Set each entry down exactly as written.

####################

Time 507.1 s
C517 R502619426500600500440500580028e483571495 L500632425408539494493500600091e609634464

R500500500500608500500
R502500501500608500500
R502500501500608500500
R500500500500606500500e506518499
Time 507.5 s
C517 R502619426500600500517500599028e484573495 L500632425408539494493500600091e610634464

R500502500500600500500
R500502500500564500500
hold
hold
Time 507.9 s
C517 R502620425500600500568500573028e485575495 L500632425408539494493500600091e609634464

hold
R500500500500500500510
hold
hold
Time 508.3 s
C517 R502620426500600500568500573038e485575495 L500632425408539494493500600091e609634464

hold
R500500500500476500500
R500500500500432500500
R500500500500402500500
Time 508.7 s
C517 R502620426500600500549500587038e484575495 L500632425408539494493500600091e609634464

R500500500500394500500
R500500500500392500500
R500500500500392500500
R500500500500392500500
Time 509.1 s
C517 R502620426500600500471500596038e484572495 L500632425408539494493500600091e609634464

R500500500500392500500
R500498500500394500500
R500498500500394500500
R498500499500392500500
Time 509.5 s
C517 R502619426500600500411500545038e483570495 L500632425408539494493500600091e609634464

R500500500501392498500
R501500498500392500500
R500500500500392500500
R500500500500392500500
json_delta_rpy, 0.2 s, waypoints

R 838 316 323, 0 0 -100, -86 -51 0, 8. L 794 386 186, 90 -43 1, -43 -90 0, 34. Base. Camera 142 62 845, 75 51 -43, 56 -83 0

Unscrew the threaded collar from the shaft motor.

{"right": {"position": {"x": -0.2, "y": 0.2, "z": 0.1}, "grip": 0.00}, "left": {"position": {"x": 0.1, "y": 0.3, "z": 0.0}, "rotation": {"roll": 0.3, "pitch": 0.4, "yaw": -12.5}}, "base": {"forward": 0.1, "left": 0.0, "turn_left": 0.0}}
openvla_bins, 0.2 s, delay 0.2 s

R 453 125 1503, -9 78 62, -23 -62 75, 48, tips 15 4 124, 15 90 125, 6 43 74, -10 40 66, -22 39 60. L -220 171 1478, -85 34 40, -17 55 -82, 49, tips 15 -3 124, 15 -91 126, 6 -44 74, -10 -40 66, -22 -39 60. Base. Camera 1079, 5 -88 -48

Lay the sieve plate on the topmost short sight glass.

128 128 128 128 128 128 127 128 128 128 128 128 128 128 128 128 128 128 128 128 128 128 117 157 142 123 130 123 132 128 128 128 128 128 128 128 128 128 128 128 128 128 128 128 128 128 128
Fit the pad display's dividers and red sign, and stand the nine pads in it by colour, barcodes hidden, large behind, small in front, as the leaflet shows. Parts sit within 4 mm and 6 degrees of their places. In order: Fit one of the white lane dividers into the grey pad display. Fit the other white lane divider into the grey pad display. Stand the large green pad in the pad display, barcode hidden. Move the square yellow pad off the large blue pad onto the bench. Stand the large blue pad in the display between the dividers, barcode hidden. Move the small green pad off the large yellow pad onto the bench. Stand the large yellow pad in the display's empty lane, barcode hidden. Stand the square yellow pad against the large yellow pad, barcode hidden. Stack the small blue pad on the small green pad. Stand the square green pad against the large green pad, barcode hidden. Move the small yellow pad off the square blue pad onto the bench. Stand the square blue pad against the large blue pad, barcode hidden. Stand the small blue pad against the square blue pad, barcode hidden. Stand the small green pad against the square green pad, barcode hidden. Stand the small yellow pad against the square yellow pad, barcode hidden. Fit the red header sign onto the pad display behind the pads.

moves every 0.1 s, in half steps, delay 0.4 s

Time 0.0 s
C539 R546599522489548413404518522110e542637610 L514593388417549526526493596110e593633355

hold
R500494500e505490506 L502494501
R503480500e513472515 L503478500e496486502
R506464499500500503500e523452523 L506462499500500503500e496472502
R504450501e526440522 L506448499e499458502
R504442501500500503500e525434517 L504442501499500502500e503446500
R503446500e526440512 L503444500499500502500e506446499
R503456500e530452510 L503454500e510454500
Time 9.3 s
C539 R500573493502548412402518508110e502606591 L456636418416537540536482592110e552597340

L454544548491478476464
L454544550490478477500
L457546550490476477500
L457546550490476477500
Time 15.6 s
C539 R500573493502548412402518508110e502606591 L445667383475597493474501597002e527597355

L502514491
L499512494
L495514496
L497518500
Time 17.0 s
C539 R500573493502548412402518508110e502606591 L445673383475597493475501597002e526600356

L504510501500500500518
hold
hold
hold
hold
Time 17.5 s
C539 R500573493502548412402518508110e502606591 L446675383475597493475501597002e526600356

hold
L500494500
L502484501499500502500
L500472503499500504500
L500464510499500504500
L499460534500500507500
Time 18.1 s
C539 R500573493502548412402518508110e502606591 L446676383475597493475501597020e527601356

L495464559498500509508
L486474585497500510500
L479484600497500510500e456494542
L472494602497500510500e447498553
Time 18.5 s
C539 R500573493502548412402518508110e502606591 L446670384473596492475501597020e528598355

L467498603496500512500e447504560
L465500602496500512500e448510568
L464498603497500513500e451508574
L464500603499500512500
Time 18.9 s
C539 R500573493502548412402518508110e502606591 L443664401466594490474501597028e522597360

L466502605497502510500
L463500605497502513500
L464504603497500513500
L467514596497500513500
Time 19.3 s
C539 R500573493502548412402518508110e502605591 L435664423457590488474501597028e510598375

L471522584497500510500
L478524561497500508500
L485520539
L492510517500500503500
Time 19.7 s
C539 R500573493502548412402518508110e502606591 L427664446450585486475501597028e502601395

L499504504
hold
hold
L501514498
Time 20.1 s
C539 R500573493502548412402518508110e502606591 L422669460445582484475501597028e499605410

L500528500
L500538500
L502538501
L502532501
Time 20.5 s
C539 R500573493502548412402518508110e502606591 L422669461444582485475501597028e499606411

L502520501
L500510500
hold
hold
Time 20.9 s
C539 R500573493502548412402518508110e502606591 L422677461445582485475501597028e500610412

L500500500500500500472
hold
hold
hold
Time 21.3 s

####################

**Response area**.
Time 507.1 s
C517 R502619426500600500440500580028e483571495 L500632425408539494493500600091e609634464

R500500500500608500500
R502500501500608500500
R502500501500608500500
R500500500500606500500e506518499
Time 507.5 s
C517 R502619426500600500517500599028e484573495 L500632425408539494493500600091e610634464

R500502500500600500500
R500502500500564500500
hold
hold
Time 507.9 s
C517 R502620425500600500568500573028e485575495 L500632425408539494493500600091e609634464

hold
R500500500500500500510
hold
hold
Time 508.3 s
C517 R502620426500600500568500573038e485575495 L500632425408539494493500600091e609634464

hold
R500500500500476500500
R500500500500432500500
R500500500500402500500
Time 508.7 s
C517 R502620426500600500549500587038e484575495 L500632425408539494493500600091e609634464

R500500500500394500500
R500500500500392500500
R500500500500392500500
R500500500500392500500
Time 509.1 s
C517 R502620426500600500471500596038e484572495 L500632425408539494493500600091e609634464

R500500500500392500500
R500498500500394500500
R500498500500394500500
R498500499500392500500
Time 509.5 s
C517 R502619426500600500411500545038e483570495 L500632425408539494493500600091e609634464

R500500500501392498500
R501500498500392500500
R500500500500392500500
R500500500500392500500
json_delta_rpy, 0.2 s, waypoints

R 838 316 323, 0 0 -100, -86 -51 0, 8. L 794 386 186, 90 -43 1, -43 -90 0, 34. Base. Camera 142 62 845, 75 51 -43, 56 -83 0

Unscrew the threaded collar from the shaft motor.

{"right": {"position": {"x": -0.2, "y": 0.2, "z": 0.1}, "grip": 0.00}, "left": {"position": {"x": 0.1, "y": 0.3, "z": 0.0}, "rotation": {"roll": 0.3, "pitch": 0.4, "yaw": -12.5}}, "base": {"forward": 0.1, "left": 0.0, "turn_left": 0.0}}
openvla_bins, 0.2 s, delay 0.2 s

R 453 125 1503, -9 78 62, -23 -62 75, 48, tips 15 4 124, 15 90 125, 6 43 74, -10 40 66, -22 39 60. L -220 171 1478, -85 34 40, -17 55 -82, 49, tips 15 -3 124, 15 -91 126, 6 -44 74, -10 -40 66, -22 -39 60. Base. Camera 1079, 5 -88 -48

Lay the sieve plate on the topmost short sight glass.

128 128 128 128 128 128 127 128 128 128 128 128 128 128 128 128 128 128 128 128 128 128 117 157 142 123 130 123 132 128 128 128 128 128 128 128 128 128 128 128 128 128 128 128 128 128 128
Fit the pad display's dividers and red sign, and stand the nine pads in it by colour, barcodes hidden, large behind, small in front, as the leaflet shows. Parts sit within 4 mm and 6 degrees of their places. In order: Fit one of the white lane dividers into the grey pad display. Fit the other white lane divider into the grey pad display. Stand the large green pad in the pad display, barcode hidden. Move the square yellow pad off the large blue pad onto the bench. Stand the large blue pad in the display between the dividers, barcode hidden. Move the small green pad off the large yellow pad onto the bench. Stand the large yellow pad in the display's empty lane, barcode hidden. Stand the square yellow pad against the large yellow pad, barcode hidden. Stack the small blue pad on the small green pad. Stand the square green pad against the large green pad, barcode hidden. Move the small yellow pad off the square blue pad onto the bench. Stand the square blue pad against the large blue pad, barcode hidden. Stand the small blue pad against the square blue pad, barcode hidden. Stand the small green pad against the square green pad, barcode hidden. Stand the small yellow pad against the square yellow pad, barcode hidden. Fit the red header sign onto the pad display behind the pads.

moves every 0.1 s, in half steps, delay 0.4 s

Time 0.0 s
C539 R546599522489548413404518522110e542637610 L514593388417549526526493596110e593633355

hold
R500494500e505490506 L502494501
R503480500e513472515 L503478500e496486502
R506464499500500503500e523452523 L506462499500500503500e496472502
R504450501e526440522 L506448499e499458502
R504442501500500503500e525434517 L504442501499500502500e503446500
R503446500e526440512 L503444500499500502500e506446499
R503456500e530452510 L503454500e510454500
Time 9.3 s
C539 R500573493502548412402518508110e502606591 L456636418416537540536482592110e552597340

L454544548491478476464
L454544550490478477500
L457546550490476477500
L457546550490476477500
Time 15.6 s
C539 R500573493502548412402518508110e502606591 L445667383475597493474501597002e527597355

L502514491
L499512494
L495514496
L497518500
Time 17.0 s
C539 R500573493502548412402518508110e502606591 L445673383475597493475501597002e526600356

L504510501500500500518
hold
hold
hold
hold
Time 17.5 s
C539 R500573493502548412402518508110e502606591 L446675383475597493475501597002e526600356

hold
L500494500
L502484501499500502500
L500472503499500504500
L500464510499500504500
L499460534500500507500
Time 18.1 s
C539 R500573493502548412402518508110e502606591 L446676383475597493475501597020e527601356

L495464559498500509508
L486474585497500510500
L479484600497500510500e456494542
L472494602497500510500e447498553
Time 18.5 s
C539 R500573493502548412402518508110e502606591 L446670384473596492475501597020e528598355

L467498603496500512500e447504560
L465500602496500512500e448510568
L464498603497500513500e451508574
L464500603499500512500
Time 18.9 s
C539 R500573493502548412402518508110e502606591 L443664401466594490474501597028e522597360

L466502605497502510500
L463500605497502513500
L464504603497500513500
L467514596497500513500
Time 19.3 s
C539 R500573493502548412402518508110e502605591 L435664423457590488474501597028e510598375

L471522584497500510500
L478524561497500508500
L485520539
L492510517500500503500
Time 19.7 s
C539 R500573493502548412402518508110e502606591 L427664446450585486475501597028e502601395

L499504504
hold
hold
L501514498
Time 20.1 s
C539 R500573493502548412402518508110e502606591 L422669460445582484475501597028e499605410

L500528500
L500538500
L502538501
L502532501
Time 20.5 s
C539 R500573493502548412402518508110e502606591 L422669461444582485475501597028e499606411

L502520501
L500510500
hold
hold
Time 20.9 s
C539 R500573493502548412402518508110e502606591 L422677461445582485475501597028e500610412

L500500500500500500472
hold
hold
hold
Time 21.3 s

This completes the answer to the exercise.